“Centonove”
21.9.2017
E SE LO PSICOTERAPEUTA SI CONCENTRASSE SUL BENESSERE
DEL PAZIENTE?
Già a metà
degli anni Novanta del secolo scorso Giovanni Fava formulò l’ipotesi che, a
lungo termine, i farmaci anti-depressivi potessero non solo perdere d’efficacia
ma, addirittura, cronicizzare la malattia (un po’ come accade con il “paradosso
degli antibiotici” per il quale “gli agenti più efficaci nel trattamento delle
infezioni batteriche sono anche la causa principale della selezione e della
diffusione di forme resistenti”). Un’ipotesi che, ovviamente, andava e va
“controcorrente rispetto alla propaganda farmaceutica”. Da qui la necessità di
sostituire, o per lo meno d’integrare, il trattamento farmacologico con un
approccio psicoterapeutico. Come racconta nel suo recente Psicoterapia breve per il benessere psicologico (Cortina, Milano
2017, pp. 178, euro 19,00), Fava adottò – con qualche successo ma non senza
insoddisfazione – la pratica della terapia cognitivo-comportamentale (TCC) che
gli confermò l’intuizione, oggi più condivisa, che “la guarigione non è
semplicemente l’assenza della malattia, ma richiede anche la presenza del
benessere”; che – detto in termini equivalenti – “l’obiettivo della
psicoterapia non era necessariamente la riduzione dei sintomi, ma piuttosto
l’aumento del comfort personale e del
senso di efficacia”.
Per raggiungere
questo obiettivo l’autore elabora una sua metodologia, la Well-being therapy (WBT) o “Terapia del benessere”, di cui in
questo testo espone il processo di validazione e una serie di esemplificazioni
(solitamente scandite in un numero limitato di sedute quindicinali:
orientativamente fra quattro e dodici). La terapia nasce, originariamente, per
evitare le ricadute dei pazienti soggetti a depressione (anche bambini e
adolescenti), ma è stata ed è applicata a varie patologie come l’oscillazione
dell’umore, il disturbo d’ansia generalizzata, il panico, l’agorafobia, le
sofferenze da stress post-traumatici
(comprese violenze subite); anzi, “il protocollo basato sulla WBT potrebbe
essere utile per promuovere meccanismi di resilienza e di benessere
piscologico” anche in contesti educativi, come scuole e comunità, oltre che in
ambiti non ancora esplorati come patologie croniche inguaribili, disturbi del
comportamento alimentare, invecchiamento.
Come si
evince da questi brevi cenni il libro è destinato, primariamente, agli
psicoterapeuti (specie se provenienti dalla psichiatria), ma è istruttivo anche
per quanti, come me, operano in settori professionali differenti, per almeno
due ragioni.
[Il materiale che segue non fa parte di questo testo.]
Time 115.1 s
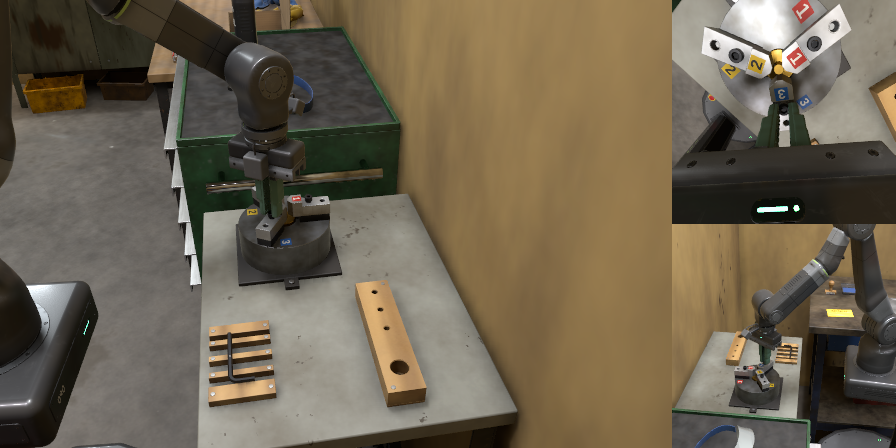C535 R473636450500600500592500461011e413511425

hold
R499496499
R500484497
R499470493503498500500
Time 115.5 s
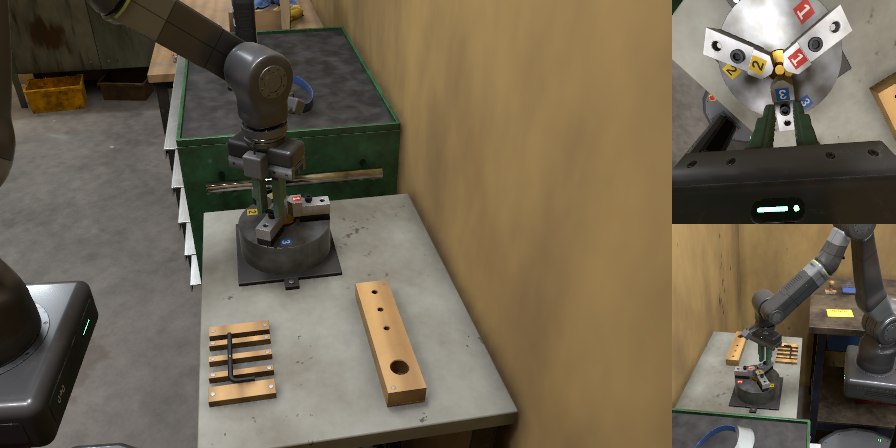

Innanzitutto per conoscere ciò che germoglia di nuovo su un
versante terapeutico in modo da potersi orientare, in caso di necessità propria
o altrui. Poi – ma questo è un motivo legato alla mia biografia – per il
piacere di constatare che la filosofia non cessa di costituire una miniera
preziosa per quanti, pur specialisti rigorosi in un ramo scientifico, non si
rassegnano acriticamente a chiudersi in esso. Fava conclude infatti così il suo
manuale pionieristico (dove per altro non mancano riferimenti alla ricerca di
un senso della vita) : “L’obiettivo
della WBT potrebbe sembrare ambizioso. Come il filosofo latino Seneca mette in
guardia nel suo scritto De vita beata,
tanto più inseguiamo la felicità, tanto più diminuiranno le probabilità di
raggiungerla. La felicità non è tutto e per coglierla è necessario avere un felicitatis intellectus”, una comprensione di cosa sia davvero.